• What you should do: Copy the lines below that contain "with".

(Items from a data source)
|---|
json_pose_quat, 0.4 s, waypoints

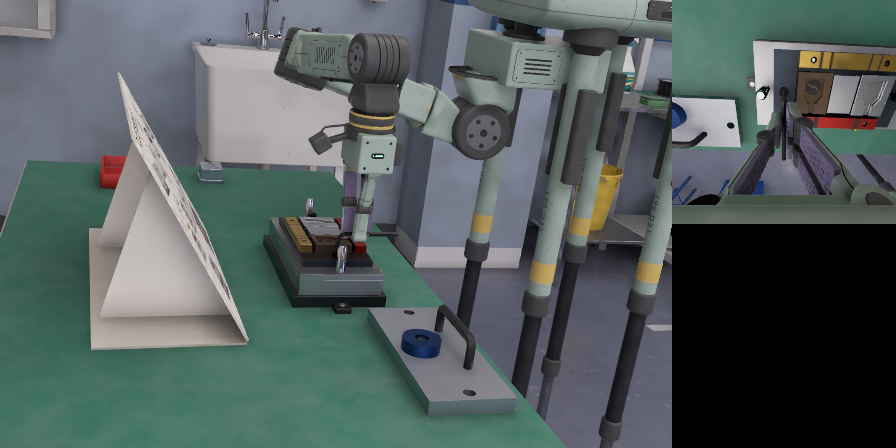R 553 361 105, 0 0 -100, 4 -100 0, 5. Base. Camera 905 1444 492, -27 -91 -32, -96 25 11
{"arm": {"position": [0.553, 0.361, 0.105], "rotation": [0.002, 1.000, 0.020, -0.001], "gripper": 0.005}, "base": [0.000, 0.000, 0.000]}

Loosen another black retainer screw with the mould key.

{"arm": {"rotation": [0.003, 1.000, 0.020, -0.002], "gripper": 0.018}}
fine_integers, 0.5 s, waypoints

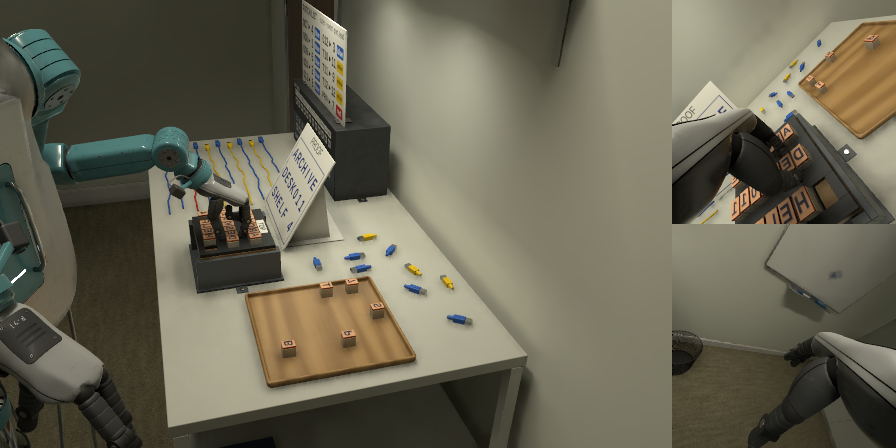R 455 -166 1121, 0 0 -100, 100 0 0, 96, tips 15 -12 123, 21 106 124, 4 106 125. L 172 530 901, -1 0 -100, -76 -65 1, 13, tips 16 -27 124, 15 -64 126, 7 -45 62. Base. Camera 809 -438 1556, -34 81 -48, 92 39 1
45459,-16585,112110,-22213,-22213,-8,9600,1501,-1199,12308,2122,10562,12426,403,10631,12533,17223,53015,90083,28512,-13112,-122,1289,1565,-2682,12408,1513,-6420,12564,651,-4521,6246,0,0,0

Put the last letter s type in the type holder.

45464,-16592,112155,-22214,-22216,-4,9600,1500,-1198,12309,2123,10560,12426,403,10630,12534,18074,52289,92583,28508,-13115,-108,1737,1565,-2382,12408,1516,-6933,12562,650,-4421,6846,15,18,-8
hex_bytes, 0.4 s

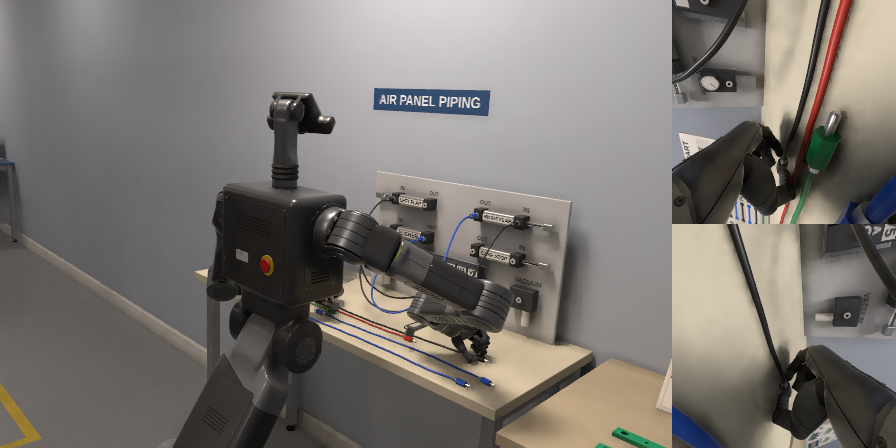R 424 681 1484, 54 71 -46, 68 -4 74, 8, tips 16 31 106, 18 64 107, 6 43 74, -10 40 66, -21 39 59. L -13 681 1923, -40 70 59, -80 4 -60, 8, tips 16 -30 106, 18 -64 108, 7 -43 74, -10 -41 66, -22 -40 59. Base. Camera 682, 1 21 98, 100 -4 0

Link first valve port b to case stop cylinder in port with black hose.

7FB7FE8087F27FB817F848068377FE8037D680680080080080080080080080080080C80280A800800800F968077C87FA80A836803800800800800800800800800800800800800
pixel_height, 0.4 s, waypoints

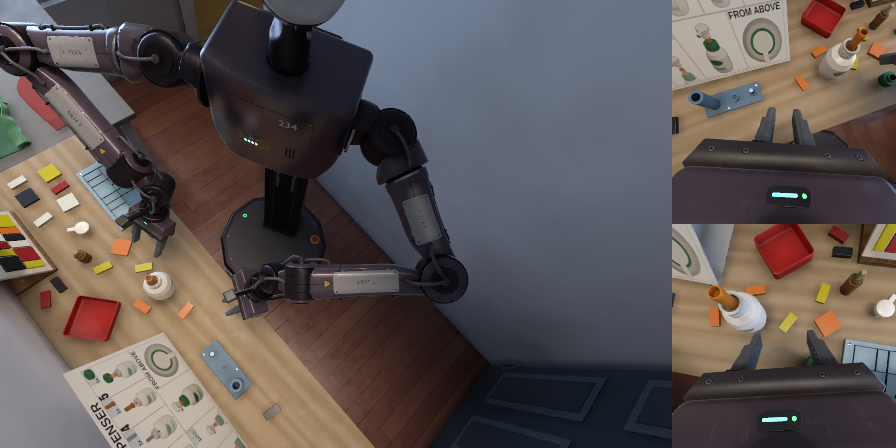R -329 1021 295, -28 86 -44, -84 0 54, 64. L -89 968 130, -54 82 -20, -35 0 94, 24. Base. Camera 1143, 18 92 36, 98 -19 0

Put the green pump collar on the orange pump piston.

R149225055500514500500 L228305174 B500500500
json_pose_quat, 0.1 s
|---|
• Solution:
Loosen another black retainer screw with the mould key.
Link first valve port b to case stop cylinder in port with black hose.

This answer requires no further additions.